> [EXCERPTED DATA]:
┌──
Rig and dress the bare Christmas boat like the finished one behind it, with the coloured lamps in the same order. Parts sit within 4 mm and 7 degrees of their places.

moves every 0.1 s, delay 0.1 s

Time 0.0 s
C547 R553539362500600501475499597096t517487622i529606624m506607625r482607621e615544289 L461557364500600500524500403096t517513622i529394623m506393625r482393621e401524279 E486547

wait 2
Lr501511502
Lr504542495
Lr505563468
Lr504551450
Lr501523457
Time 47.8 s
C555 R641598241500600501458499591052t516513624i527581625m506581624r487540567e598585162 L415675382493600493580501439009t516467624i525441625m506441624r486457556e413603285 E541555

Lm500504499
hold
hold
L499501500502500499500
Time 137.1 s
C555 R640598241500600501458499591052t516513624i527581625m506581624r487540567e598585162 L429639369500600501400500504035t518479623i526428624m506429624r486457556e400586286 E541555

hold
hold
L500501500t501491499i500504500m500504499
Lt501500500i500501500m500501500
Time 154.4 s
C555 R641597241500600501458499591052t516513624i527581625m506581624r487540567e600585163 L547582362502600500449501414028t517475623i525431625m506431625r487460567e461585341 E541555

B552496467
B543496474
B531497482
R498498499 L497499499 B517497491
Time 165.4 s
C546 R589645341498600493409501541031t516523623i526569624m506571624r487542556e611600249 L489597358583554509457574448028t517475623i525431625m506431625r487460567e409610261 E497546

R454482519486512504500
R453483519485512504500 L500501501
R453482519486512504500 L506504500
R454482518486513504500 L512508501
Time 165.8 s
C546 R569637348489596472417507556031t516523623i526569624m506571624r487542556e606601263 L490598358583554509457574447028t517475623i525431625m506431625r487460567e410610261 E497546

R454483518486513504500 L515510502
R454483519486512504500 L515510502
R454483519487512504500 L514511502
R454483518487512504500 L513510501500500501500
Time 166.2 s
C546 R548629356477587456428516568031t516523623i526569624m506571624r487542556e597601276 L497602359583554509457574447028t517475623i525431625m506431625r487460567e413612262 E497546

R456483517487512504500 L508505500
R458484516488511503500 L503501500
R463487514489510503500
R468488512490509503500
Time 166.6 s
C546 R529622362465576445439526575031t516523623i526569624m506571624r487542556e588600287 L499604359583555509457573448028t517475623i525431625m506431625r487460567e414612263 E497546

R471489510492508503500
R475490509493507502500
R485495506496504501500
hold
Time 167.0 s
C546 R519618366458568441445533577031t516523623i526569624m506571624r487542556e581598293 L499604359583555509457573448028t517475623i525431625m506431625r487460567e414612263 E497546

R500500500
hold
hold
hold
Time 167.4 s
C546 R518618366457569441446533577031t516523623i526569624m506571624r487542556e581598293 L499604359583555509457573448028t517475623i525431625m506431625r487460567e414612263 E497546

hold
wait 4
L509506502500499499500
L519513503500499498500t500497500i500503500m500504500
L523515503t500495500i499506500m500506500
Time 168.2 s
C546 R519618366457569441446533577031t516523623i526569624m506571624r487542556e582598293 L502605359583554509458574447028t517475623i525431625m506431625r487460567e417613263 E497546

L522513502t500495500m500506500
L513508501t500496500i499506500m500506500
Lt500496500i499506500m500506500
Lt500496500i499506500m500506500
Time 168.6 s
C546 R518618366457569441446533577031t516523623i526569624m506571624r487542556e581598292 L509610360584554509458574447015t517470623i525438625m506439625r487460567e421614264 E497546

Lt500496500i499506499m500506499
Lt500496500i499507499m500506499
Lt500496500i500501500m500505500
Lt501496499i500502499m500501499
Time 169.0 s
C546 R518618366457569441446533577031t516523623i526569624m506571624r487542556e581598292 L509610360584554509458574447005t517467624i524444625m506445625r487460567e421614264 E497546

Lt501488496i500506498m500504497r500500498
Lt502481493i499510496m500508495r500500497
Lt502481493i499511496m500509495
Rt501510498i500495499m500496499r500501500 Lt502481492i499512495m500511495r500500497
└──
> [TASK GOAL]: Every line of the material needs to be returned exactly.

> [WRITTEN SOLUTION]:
Rig and dress the bare Christmas boat like the finished one behind it, with the coloured lamps in the same order. Parts sit within 4 mm and 7 degrees of their places.

moves every 0.1 s, delay 0.1 s

Time 0.0 s
C547 R553539362500600501475499597096t517487622i529606624m506607625r482607621e615544289 L461557364500600500524500403096t517513622i529394623m506393625r482393621e401524279 E486547

wait 2
Lr501511502
Lr504542495
Lr505563468
Lr504551450
Lr501523457
Time 47.8 s
C555 R641598241500600501458499591052t516513624i527581625m506581624r487540567e598585162 L415675382493600493580501439009t516467624i525441625m506441624r486457556e413603285 E541555

Lm500504499
hold
hold
L499501500502500499500
Time 137.1 s
C555 R640598241500600501458499591052t516513624i527581625m506581624r487540567e598585162 L429639369500600501400500504035t518479623i526428624m506429624r486457556e400586286 E541555

hold
hold
L500501500t501491499i500504500m500504499
Lt501500500i500501500m500501500
Time 154.4 s
C555 R641597241500600501458499591052t516513624i527581625m506581624r487540567e600585163 L547582362502600500449501414028t517475623i525431625m506431625r487460567e461585341 E541555

B552496467
B543496474
B531497482
R498498499 L497499499 B517497491
Time 165.4 s
C546 R589645341498600493409501541031t516523623i526569624m506571624r487542556e611600249 L489597358583554509457574448028t517475623i525431625m506431625r487460567e409610261 E497546

R454482519486512504500
R453483519485512504500 L500501501
R453482519486512504500 L506504500
R454482518486513504500 L512508501
Time 165.8 s
C546 R569637348489596472417507556031t516523623i526569624m506571624r487542556e606601263 L490598358583554509457574447028t517475623i525431625m506431625r487460567e410610261 E497546

R454483518486513504500 L515510502
R454483519486512504500 L515510502
R454483519487512504500 L514511502
R454483518487512504500 L513510501500500501500
Time 166.2 s
C546 R548629356477587456428516568031t516523623i526569624m506571624r487542556e597601276 L497602359583554509457574447028t517475623i525431625m506431625r487460567e413612262 E497546

R456483517487512504500 L508505500
R458484516488511503500 L503501500
R463487514489510503500
R468488512490509503500
Time 166.6 s
C546 R529622362465576445439526575031t516523623i526569624m506571624r487542556e588600287 L499604359583555509457573448028t517475623i525431625m506431625r487460567e414612263 E497546

R471489510492508503500
R475490509493507502500
R485495506496504501500
hold
Time 167.0 s
C546 R519618366458568441445533577031t516523623i526569624m506571624r487542556e581598293 L499604359583555509457573448028t517475623i525431625m506431625r487460567e414612263 E497546

R500500500
hold
hold
hold
Time 167.4 s
C546 R518618366457569441446533577031t516523623i526569624m506571624r487542556e581598293 L499604359583555509457573448028t517475623i525431625m506431625r487460567e414612263 E497546

hold
wait 4
L509506502500499499500
L519513503500499498500t500497500i500503500m500504500
L523515503t500495500i499506500m500506500
Time 168.2 s
C546 R519618366457569441446533577031t516523623i526569624m506571624r487542556e582598293 L502605359583554509458574447028t517475623i525431625m506431625r487460567e417613263 E497546

L522513502t500495500m500506500
L513508501t500496500i499506500m500506500
Lt500496500i499506500m500506500
Lt500496500i499506500m500506500
Time 168.6 s
C546 R518618366457569441446533577031t516523623i526569624m506571624r487542556e581598292 L509610360584554509458574447015t517470623i525438625m506439625r487460567e421614264 E497546

Lt500496500i499506499m500506499
Lt500496500i499507499m500506499
Lt500496500i500501500m500505500
Lt501496499i500502499m500501499
Time 169.0 s
C546 R518618366457569441446533577031t516523623i526569624m506571624r487542556e581598292 L509610360584554509458574447005t517467624i524444625m506445625r487460567e421614264 E497546

Lt501488496i500506498m500504497r500500498
Lt502481493i499510496m500508495r500500497
Lt502481493i499511496m500509495
Rt501510498i500495499m500496499r500501500 Lt502481492i499512495m500511495r500500497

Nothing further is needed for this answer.